To ask for referrals you need:

  • Good service.
  • A healthy relationship.
  • A satisfied customer.
  • A clear message.
  • An ideal customer profile.
  • A follow-up process.

You shouldn't ask aggressively or turn the customer into a forced salesperson. The recommendation has to be comfortable for the person making it, not a burden.

How to do it

  • Identify happy customers (high NPS, renewals, success stories).
  • Define the type of contact you're looking for (industry, size, role).
  • Ask for a specific introduction, not a generic one.
  • Provide a short text the customer can forward.
  • Log the referral in the CRM.
  • Thank them specifically.
  • Measure the result and report the learning back to the customer who made the recommendation.
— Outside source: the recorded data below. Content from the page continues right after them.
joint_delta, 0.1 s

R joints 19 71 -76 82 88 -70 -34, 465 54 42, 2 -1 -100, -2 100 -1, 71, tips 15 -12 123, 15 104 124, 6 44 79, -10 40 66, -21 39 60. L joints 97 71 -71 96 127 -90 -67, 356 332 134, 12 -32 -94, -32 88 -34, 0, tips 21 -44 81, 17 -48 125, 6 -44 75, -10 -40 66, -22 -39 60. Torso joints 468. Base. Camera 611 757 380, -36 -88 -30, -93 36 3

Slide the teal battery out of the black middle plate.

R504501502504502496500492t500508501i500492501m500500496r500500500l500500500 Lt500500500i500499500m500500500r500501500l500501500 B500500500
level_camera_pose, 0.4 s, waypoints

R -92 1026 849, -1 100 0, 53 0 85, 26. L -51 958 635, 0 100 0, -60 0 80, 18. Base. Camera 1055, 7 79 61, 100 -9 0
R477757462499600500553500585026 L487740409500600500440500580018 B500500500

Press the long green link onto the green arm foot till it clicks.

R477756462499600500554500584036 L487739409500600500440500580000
Timing matters. It usually works better to ask for referrals after a positively received delivery, a project milestone, or a renewal conversation—not in the middle of an incident.

Incentives: when to use them and when not to

In B2C they're common (discounts, credits, gifts). In B2B they tend to be more subtle: early access to a product, training, a joint use case, or simply preferential treatment. A poorly designed incentive can turn the customer into a commission agent and break the trust that made the recommendation valuable.

Management

Use Studio to plan requests, dates, and owners, and Media to store success stories, presentations, and resources the customer can share without having to ask you for them every time.

Metrics

Measure referrals received, meetings generated, conversion rate, the average value of the referred customer, sales cycle, and retention. Compare these numbers with those of your other channels: a good referral is worth more than many cold leads, and almost always justifies dedicating structured time to asking for them.